|
|
|
Note: This page covers 3D motion blur optimizations, which I
implemented in several stages, mostly back in 2000-2001. Subsequently
(2006-2007), I've spent a lot of time working on a 2D motion blur
solution that provides a much faster, more controllable, and often
aesthetically superior alternative to our 3D motion blur. You can find
more on that under the topic Pixmotor on my publications page.

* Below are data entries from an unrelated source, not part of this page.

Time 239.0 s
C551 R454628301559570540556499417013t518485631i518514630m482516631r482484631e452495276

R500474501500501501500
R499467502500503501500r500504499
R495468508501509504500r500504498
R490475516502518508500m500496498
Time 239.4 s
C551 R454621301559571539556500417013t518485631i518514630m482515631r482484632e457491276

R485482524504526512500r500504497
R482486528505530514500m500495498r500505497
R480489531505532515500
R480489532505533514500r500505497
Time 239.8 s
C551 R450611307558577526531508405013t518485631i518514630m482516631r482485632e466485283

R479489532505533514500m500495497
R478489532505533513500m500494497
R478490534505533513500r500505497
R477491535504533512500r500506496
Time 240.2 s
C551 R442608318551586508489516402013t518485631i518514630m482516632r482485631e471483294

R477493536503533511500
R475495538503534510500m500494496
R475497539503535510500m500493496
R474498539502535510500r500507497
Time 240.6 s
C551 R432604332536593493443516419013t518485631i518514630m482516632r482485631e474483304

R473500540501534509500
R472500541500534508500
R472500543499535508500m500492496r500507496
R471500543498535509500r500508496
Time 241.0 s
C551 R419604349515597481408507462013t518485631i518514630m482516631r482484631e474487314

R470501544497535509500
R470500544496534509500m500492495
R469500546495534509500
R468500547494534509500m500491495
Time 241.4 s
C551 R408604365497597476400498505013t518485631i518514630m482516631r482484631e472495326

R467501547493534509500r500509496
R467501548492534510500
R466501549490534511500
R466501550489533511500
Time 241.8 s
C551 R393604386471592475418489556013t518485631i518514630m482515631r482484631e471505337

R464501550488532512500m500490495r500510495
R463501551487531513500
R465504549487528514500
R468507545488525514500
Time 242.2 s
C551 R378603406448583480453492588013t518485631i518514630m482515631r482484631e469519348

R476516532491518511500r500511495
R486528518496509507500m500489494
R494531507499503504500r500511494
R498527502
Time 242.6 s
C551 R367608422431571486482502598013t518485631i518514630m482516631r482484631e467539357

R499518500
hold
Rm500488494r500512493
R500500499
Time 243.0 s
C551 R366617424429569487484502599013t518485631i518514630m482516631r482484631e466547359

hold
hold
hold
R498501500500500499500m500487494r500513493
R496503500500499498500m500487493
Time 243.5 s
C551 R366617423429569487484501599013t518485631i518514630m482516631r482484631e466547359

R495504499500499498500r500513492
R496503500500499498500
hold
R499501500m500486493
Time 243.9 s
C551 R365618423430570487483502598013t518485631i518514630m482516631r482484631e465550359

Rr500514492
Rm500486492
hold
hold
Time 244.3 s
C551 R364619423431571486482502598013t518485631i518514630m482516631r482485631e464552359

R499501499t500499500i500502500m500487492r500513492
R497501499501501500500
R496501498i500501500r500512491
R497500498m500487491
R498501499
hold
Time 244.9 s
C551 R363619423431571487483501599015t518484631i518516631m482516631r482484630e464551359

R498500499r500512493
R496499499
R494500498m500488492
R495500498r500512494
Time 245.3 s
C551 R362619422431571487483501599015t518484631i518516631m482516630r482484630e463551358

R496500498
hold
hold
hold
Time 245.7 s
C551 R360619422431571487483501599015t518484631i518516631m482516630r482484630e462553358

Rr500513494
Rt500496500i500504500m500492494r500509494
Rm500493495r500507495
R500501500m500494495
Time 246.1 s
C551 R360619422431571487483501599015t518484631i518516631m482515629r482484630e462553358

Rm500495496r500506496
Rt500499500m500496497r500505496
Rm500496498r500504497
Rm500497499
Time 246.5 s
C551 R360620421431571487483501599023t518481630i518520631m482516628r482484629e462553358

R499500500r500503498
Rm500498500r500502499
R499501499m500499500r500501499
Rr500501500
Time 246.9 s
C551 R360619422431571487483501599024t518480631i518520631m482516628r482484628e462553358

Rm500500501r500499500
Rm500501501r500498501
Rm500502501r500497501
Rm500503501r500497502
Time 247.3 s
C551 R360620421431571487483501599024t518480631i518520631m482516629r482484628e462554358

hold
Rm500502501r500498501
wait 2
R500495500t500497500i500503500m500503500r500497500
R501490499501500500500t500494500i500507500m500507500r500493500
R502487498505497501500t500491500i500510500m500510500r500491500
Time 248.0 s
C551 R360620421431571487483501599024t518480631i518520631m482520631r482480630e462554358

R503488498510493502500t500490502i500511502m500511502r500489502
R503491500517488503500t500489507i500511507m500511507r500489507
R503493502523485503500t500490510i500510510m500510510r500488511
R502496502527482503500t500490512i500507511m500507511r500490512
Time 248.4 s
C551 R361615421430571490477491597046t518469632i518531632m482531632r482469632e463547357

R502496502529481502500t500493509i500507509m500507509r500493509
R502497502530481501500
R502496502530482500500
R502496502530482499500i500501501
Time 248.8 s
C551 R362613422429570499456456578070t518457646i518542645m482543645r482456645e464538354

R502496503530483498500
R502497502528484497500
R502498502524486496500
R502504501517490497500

Motion blur is a basic requirement for any high quality renderer. Because a physically correct implementation dramatically increases the number of shading samples by spreading them over the additional dimension of time, a motion blurred render can take many times longer to complete than the equivalent static render. Not surprisingly, it is often desirable to compromise, in a controllable way, the physical correctness of a motion blur algorithm to favor speed over accuracy. The ChallengeBecause the renders in our studio have been getting more and more detailed over the years, particularly with the increased use of hair rendering in projects like Cats and Dogs and Scooby Doo, the number of triangles in an average frame has steadily increased as the triangles have gotten smaller and smaller. A typical fur render with with several million hair primitives contains about 10-20 million triangles, most of them not much bigger than a pixel. It was clear that we needed to improve the speed of precisely such renders: ones with a large number of small triangles. Although our renderer's implementation of motion blur is physically very accurate---for instance, our motion blur accurately portrays curved trajectories and captures highlights that appear in the middle of a motion blur streak (something that many other architectures, including prman's, fail to do)---we were willing to sacrifice some of that accuracy for speed. The Solution: Triangle UndersamplingOur approach is twofold: By applying a shading sample at only one moment, caching the resulting color, and applying it over the entire motion blur trajectory, we can dramatically reduce the number shading calculations needed. We then further reduce the number of shading samples by shading only certain parts of a triangle and interpolating (a la Gouraud) among the shaded points, based on the requested sample's barycentric coordinates. The reason this solution is effective is that most of the rendering time is spent on shading computations. In fact, the greater the number of lights, shadows, maps, and other such elements, the more expensive the shading calculations become, and the bigger a speed boost undersampling provides.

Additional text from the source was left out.